Skema pengaturan inilah yang kemudian membuka peluang terjadinya penyimpangan dalam penyaluran dana hibah yang seharusnya ditujukan bagi kepentingan masyarakat. KPK menyebut, Ketua DPRD Jawa Timur Kusnadi tercatat menerima jatah dana hibah pokir dengan total mencapai Rp 398,7 miliar selama empat tahun anggaran.
"Rinciannya yakni sebesar Rp 54,6 miliar pada 2019, Rp 84,4 miliar pada 2020, Rp 124,5 miliar pada 2021, dan Rp 135,2 miliar pada 2022," kata Asep.
Angka fantastis tersebut diduga kemudian menjadi sumber utama dalam skema distribusi dana hibah yang tidak transparan.
Selanjutnya, dana hibah yang dikuasai oleh Kusnadi tidak langsung disalurkan ke masyarakat penerima manfaat, melainkan didistribusikan melalui sejumlah koordinator lapangan (Korlap). Di antaranya, Hasanuddin dipercaya sebagai Korlap untuk enam wilayah, yaitu Kabupaten Gresik, Bojonegoro, Trenggalek, Pasuruan, Malang, dan Pacitan.
Sedangkan Jodi Pradana Putra mengkondisikan dana Pokmas di tiga daerah, yakni Kabupaten Blitar, Kota Blitar, dan Kabupaten Tulungagung.
Kemudian, Sukar yang bekerja sama dengan Wawan Kristiawan dan A. Royan sebagai Korlap di Kabupaten Tulungagung. Mereka bertugas mengelola alokasi dana Pokmas sesuai arahan, termasuk mengatur penyaluran maupun pelaksanaan program di daerah yang ditentukan.

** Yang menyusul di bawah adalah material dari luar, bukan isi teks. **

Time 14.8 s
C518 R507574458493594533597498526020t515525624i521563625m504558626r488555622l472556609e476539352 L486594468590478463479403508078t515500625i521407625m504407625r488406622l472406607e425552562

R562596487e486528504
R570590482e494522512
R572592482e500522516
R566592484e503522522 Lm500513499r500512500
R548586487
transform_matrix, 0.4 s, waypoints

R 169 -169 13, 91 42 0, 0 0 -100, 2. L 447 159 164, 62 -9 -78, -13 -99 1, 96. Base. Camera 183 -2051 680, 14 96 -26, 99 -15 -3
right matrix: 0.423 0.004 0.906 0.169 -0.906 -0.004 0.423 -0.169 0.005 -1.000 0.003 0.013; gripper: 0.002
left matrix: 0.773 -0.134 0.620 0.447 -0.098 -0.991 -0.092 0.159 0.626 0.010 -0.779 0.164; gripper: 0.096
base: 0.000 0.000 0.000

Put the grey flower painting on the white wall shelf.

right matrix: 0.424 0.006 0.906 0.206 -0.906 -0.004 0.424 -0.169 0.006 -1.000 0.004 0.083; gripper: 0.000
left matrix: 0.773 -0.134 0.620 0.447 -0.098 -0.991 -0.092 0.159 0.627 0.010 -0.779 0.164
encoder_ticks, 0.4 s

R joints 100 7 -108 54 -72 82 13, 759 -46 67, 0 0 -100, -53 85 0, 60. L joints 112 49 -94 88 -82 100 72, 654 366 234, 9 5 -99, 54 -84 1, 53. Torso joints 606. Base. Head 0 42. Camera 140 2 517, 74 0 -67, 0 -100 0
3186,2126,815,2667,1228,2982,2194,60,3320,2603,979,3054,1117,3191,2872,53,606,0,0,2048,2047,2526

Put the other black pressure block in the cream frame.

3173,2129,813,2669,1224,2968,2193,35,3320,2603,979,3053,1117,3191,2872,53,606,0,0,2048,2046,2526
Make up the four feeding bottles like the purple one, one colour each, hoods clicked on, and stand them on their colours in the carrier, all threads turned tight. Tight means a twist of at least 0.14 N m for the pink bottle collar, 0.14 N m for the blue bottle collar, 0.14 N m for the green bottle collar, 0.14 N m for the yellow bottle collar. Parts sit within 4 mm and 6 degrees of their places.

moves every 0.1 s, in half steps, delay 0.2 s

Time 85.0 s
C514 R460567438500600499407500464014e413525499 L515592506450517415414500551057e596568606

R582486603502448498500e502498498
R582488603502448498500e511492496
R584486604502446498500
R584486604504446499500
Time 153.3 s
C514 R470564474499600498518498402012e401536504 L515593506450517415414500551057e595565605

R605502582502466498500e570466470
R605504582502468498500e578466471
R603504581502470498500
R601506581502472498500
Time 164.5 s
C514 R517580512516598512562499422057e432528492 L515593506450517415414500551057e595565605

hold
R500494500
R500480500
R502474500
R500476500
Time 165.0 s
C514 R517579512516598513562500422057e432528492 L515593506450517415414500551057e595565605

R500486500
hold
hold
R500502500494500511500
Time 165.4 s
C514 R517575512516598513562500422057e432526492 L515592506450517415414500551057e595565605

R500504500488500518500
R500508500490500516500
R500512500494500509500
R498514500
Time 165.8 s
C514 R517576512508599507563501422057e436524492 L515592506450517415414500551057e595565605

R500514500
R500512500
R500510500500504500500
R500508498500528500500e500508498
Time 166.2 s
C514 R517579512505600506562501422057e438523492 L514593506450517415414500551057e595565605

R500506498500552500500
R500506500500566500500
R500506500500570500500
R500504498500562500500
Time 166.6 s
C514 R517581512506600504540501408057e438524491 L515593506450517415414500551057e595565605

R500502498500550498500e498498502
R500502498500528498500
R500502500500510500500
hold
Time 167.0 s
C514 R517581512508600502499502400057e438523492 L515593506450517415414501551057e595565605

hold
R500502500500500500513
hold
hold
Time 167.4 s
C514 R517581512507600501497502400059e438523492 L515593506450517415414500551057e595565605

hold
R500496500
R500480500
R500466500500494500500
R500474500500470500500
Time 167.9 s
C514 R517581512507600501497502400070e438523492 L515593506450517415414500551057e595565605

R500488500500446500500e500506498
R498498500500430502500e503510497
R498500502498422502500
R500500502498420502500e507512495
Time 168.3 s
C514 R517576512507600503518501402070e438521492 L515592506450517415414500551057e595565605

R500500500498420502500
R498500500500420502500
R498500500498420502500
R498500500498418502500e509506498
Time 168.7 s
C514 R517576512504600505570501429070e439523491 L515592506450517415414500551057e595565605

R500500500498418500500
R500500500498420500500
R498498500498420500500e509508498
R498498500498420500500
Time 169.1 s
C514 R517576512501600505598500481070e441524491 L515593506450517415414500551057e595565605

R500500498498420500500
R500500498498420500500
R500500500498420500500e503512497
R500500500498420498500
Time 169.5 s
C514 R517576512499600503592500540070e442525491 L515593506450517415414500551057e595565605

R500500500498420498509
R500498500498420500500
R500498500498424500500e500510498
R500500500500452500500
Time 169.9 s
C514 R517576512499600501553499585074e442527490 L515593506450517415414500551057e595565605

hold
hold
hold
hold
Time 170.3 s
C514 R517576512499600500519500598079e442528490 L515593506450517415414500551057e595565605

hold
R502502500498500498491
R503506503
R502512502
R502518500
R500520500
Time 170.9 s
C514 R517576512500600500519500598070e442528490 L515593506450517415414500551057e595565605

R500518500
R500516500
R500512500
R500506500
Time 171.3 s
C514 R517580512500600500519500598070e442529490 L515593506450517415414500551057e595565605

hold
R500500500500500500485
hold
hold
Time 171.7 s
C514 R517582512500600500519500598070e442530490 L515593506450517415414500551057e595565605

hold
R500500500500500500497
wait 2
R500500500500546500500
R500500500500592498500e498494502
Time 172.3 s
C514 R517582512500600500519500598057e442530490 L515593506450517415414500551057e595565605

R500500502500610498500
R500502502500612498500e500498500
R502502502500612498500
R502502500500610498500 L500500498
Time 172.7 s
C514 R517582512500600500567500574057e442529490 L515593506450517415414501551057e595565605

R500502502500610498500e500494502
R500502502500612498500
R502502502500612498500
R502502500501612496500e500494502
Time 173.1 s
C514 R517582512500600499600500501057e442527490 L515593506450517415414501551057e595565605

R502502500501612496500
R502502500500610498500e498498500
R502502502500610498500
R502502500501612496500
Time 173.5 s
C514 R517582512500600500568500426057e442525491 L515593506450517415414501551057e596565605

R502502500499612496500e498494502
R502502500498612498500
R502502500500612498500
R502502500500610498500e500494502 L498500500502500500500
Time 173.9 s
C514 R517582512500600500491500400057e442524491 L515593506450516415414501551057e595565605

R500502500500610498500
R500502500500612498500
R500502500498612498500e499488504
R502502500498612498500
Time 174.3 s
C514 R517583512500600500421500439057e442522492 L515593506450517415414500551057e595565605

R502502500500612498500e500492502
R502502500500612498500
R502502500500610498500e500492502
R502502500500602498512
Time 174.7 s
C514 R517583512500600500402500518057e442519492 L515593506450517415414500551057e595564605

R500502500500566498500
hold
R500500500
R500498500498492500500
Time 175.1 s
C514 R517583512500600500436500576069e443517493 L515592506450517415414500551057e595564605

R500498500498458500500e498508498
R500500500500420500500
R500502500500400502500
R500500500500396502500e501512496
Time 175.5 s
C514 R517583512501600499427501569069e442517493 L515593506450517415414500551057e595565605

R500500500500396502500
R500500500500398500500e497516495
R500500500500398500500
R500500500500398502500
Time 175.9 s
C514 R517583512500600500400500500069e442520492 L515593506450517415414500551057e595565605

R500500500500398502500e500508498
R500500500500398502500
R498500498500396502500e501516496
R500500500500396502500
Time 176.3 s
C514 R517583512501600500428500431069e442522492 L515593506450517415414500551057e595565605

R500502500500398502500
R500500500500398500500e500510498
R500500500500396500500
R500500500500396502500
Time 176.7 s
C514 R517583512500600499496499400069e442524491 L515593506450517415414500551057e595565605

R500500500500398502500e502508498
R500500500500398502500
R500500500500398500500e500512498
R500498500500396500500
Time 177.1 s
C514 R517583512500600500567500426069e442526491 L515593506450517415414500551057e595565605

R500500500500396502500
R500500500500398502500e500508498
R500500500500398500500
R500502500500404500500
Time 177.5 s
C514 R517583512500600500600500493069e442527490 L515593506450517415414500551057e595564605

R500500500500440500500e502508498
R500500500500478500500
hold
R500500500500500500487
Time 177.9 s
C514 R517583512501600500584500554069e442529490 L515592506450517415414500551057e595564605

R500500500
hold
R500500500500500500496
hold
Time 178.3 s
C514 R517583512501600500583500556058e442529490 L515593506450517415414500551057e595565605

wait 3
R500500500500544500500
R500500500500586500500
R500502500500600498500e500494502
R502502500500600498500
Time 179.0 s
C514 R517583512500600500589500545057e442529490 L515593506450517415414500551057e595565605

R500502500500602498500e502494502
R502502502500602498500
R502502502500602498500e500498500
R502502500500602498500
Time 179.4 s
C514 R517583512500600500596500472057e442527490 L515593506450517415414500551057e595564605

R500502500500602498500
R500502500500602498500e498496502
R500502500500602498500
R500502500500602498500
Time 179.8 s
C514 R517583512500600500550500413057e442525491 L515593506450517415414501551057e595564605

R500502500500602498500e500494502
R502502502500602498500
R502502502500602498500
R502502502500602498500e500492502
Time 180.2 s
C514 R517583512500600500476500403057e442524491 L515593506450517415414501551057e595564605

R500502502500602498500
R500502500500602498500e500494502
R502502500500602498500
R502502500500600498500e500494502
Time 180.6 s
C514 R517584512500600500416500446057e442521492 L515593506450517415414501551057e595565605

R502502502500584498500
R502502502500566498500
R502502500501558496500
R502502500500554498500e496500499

Dalam praktiknya, para Korlap tersebut tidak hanya berperan sebagai penyalur, melainkan juga membuat dokumen administratif secara penuh. Mereka yang menyusun proposal permohonan dana hibah, menentukan jenis pekerjaan yang diajukan, menyusun Rencana Anggaran Biaya (RAB), hingga menyiapkan Laporan Pertanggungjawaban (LPJ).
Dari hasil penyaluran dana hibah pokir itu, muncul kesepakatan pembagian fee yang dinikmati oleh para pihak yang terlibat. Kusnadi diduga selaku penerima jatah utama diduga memperoleh bagian sebesar 15-20 persen.
"Para Korlap mendapatkan porsi sekitar 5-10 persen, sementara pengurus kelompok masyarakat (Pokmas) penerima hibah kebagian sekitar 2,5 persen. Tidak berhenti di situ, admin pembuat proposal dan LPJ juga mendapatkan bagian sekitar 2,5 persen," kata Asep.
Skansal itu akhirnya berdampak pada semakin kecilnya jumlah dana hibah yang benar-benar sampai untuk program masyarakat.
Berdasarkan perhitungan, dana yang digunakan sesuai tujuan hanya sekitar 55–70 persen dari anggaran awal.